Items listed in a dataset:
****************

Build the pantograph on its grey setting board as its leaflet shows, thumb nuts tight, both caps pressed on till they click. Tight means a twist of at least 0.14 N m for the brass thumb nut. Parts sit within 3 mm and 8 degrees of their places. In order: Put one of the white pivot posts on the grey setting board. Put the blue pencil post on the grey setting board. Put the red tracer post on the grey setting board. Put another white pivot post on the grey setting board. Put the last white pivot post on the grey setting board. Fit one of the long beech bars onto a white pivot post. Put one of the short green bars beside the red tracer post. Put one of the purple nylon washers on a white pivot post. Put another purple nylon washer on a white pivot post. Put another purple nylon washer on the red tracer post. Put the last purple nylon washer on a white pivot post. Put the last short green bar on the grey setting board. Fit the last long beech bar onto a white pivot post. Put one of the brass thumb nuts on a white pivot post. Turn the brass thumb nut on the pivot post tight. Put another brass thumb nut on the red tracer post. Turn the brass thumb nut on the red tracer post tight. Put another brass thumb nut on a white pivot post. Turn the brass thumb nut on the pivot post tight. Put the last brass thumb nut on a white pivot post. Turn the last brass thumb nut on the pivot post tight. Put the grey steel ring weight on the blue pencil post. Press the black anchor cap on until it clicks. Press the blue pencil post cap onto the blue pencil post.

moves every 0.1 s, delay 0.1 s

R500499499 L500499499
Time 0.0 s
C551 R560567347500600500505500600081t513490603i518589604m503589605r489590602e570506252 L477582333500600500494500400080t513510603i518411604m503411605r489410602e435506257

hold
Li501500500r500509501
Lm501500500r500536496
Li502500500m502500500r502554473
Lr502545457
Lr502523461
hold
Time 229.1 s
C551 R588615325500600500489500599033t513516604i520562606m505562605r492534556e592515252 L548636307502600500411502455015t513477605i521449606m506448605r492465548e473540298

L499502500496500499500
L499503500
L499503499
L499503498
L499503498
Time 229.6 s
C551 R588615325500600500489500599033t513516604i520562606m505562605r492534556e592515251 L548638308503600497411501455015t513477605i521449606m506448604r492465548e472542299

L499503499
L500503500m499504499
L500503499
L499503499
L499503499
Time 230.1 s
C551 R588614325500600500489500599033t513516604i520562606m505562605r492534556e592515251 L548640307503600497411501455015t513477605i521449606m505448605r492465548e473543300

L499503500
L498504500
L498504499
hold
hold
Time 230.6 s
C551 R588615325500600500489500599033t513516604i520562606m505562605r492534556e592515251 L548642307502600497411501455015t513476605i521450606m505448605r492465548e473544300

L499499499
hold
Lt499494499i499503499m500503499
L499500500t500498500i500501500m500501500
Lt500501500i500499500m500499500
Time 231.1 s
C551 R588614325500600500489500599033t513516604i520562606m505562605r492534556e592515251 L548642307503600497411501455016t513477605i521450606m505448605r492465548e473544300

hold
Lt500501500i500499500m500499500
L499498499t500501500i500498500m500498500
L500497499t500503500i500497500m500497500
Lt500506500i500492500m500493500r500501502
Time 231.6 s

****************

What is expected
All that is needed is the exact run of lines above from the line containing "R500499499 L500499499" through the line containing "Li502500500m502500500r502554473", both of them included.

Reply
R500499499 L500499499
Time 0.0 s
C551 R560567347500600500505500600081t513490603i518589604m503589605r489590602e570506252 L477582333500600500494500400080t513510603i518411604m503411605r489410602e435506257

hold
Li501500500r500509501
Lm501500500r500536496
Li502500500m502500500r502554473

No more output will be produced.